Thank you for your reply. The answers are below.

  1. I use python 3.6.9 and bluerobotics-ping 0.1.0.
  2. I use udp.
  3. The sonar is connect to a BeagleBone Black through udp.
  4. Before I connected the sonar to the BeagleBone black through usb, there was no problem. But this time I cannot use usb because of one underwater cable I use.

When I connect the ping360 to a laptop through udp, there was no problem.

There is one more problem: I cannot talk to the ping360 through pingviewer if I use an usb to ethernet adaptor, I need to connect the ping360 to the ethernet port in my laptop directly. This is a trouble as the laptops in my lap has no ethernet port.

Thanks.
Wang

Could you update your bluerobotics-ping to the latest (0.1.3)?

How is that connected? Have you changed the Ping360 into the ethernet configuration, or are there other connections in between that you haven’t mentioned?

Are you saying you’ve got the Ping360 in ethernet configuration, and it’s working when directly connected to your laptop but not when connected via an ethernet to USB converter? If so, that may be a network settings issue, or a faulty ethernet to USB converter.

Hi,

  1. I have updated to 0.1.3. There was no stopping for like 30 seconds when I ran my code for the first time. Then when I restarted the sonar, it stopped scanning frequently like before.

  2. I have changed to ethernet configuration. The sonar is connected directly to the ethernet port of the BeagleBone.

  3. There was no problem when connected to the laptop with Pingviewer, but had problem when used bluerobotics-ping with Beaglebone Black. I do not use converter.

  4. Instead of using transmitAngle, I tried to use command control_transducer()+wait_message(). When I only used control_transducer, there was no stop, but when I included wait_message, it stopped. So what I can do now is to set the timeout parameter in wait_message to be a small value instead of using the default value 4. But this means I may miss some data right? But I don’t want the sonar stop scanning.

  5. In the function control_transducer(self, mode, gain_setting, angle, transmit_duration, sample_period, transmit_frequency, number_of_samples, transmit, reserved), I cannot find the explanation of the last two parameters : transmit and reserved. Could you tell me what they mean?

Thank you so much.

Wang

We’ve just fixed a ping-python bug that was causing an issue somewhere else, but may also be related to this. Please try updating to 0.1.4 in case that helps :slight_smile:

Ok, good to know, thanks.

The Ping Protocol Ping360 transducer docs specify

which is why it’s set to 4 (seconds) in the code.
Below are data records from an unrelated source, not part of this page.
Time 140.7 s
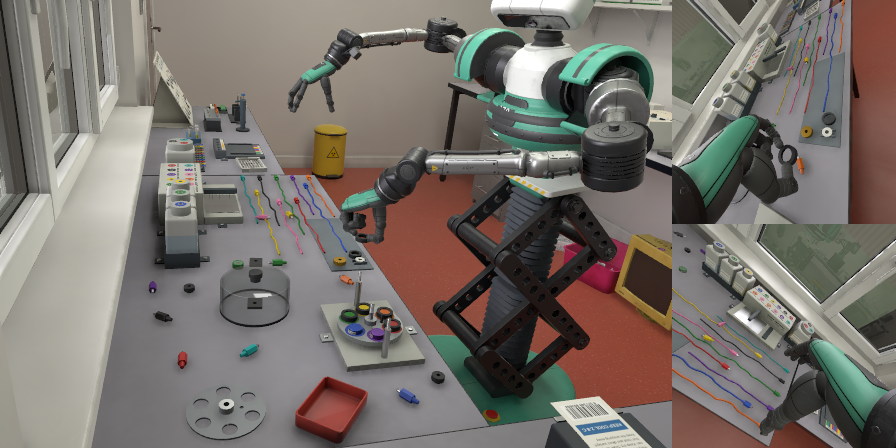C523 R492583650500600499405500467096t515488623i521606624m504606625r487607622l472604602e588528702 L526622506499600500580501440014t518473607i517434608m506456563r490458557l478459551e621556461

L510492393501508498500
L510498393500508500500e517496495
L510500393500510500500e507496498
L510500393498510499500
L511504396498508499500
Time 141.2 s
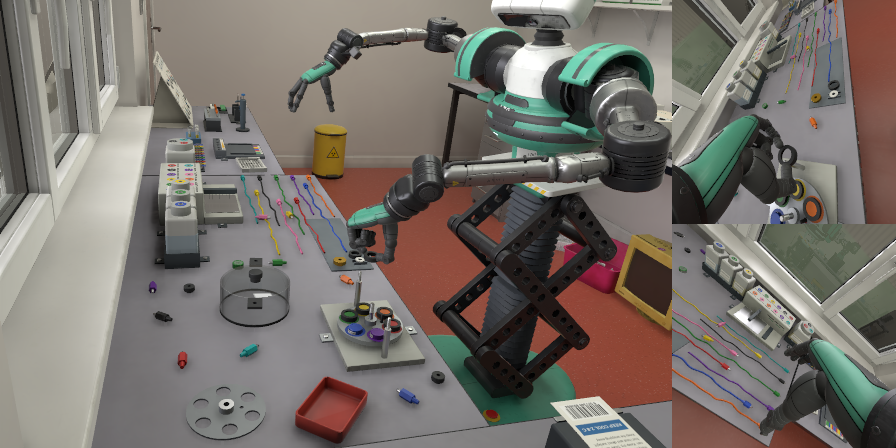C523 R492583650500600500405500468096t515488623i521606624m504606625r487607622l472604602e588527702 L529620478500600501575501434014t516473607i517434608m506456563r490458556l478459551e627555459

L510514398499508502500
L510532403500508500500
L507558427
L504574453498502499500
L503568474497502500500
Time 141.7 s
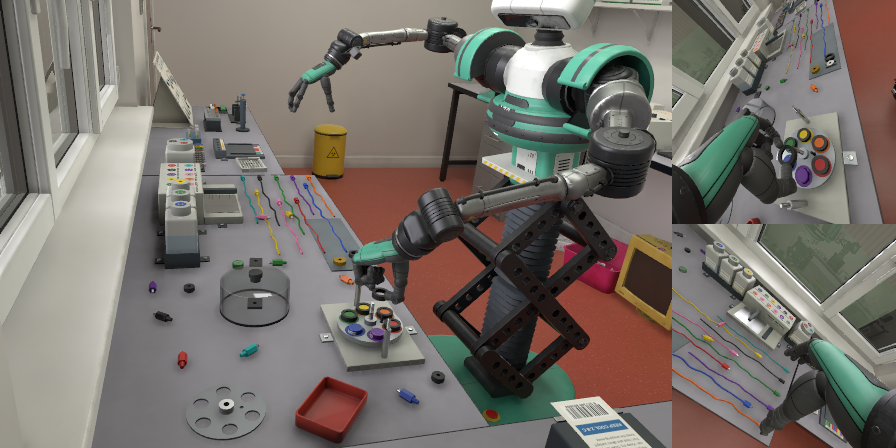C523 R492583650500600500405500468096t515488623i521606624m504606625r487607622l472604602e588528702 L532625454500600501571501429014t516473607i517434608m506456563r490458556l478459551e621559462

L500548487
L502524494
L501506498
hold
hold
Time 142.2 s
It should be possible to dynamically set a lower value if you know you don’t need the full time (which I’m planning to do in a library update, but that may not occur until some time next year).

If you’re interested, the main steps I’m aware of that are likely factored into that “worst case” time are:

  • up to 399 gradians of (clockwise) motor rotation while it gets to the hall effect sensor to calibrate the zero position, along with some time to detect/initialise (unsure how long this part takes)
  • up to 200 gradians of rotation to get to the requested ping position (unsure how long this takes, but it could likely be timed quite easily - the time allocated could be reduced if you know where the requested position is relative to the current position)
  • 1200ms for the transmitting + receiving of a 1200 sample ping with a 1000us sample period (could be reduced if you’re using fewer samples and/or a lower sample period)
  • some time to send the response message (this may depend on communication mode + configuration (e.g. serial baudrate), as well as how many samples are included)
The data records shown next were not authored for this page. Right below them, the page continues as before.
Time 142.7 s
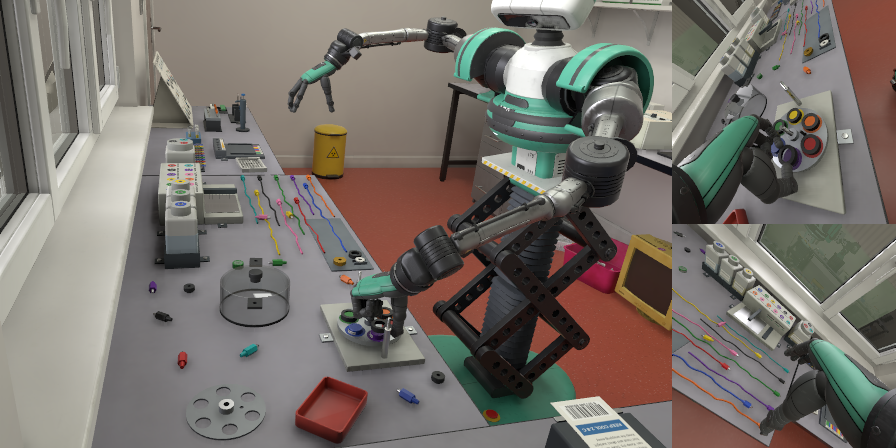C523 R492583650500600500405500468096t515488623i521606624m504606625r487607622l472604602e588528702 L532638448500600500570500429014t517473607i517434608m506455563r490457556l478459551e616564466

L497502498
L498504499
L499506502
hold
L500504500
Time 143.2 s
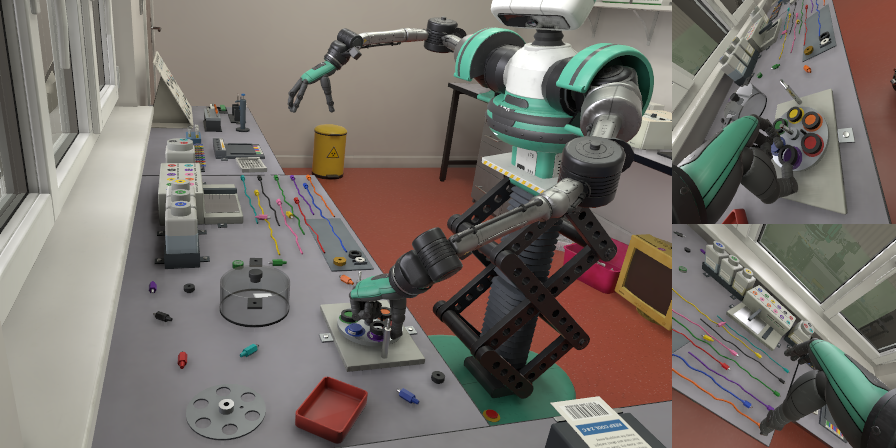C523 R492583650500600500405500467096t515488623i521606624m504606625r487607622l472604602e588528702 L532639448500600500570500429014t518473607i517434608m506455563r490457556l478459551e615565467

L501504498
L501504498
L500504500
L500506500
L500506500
I’d note that if you’re having connection issues it’s likely best to fix those before focusing on minimising timeouts, but that said, having a failsafe that doesn’t wait around longer than absolutely necessary is still a good idea :slight_smile:

The protocol docs I linked to above are the best source of information for things like this. In this case reserved is a reserved parameter, so your best bet is following how it’s used elsewhere in the existing implementations (e.g. in the transmitAngle function it’s just set to 0).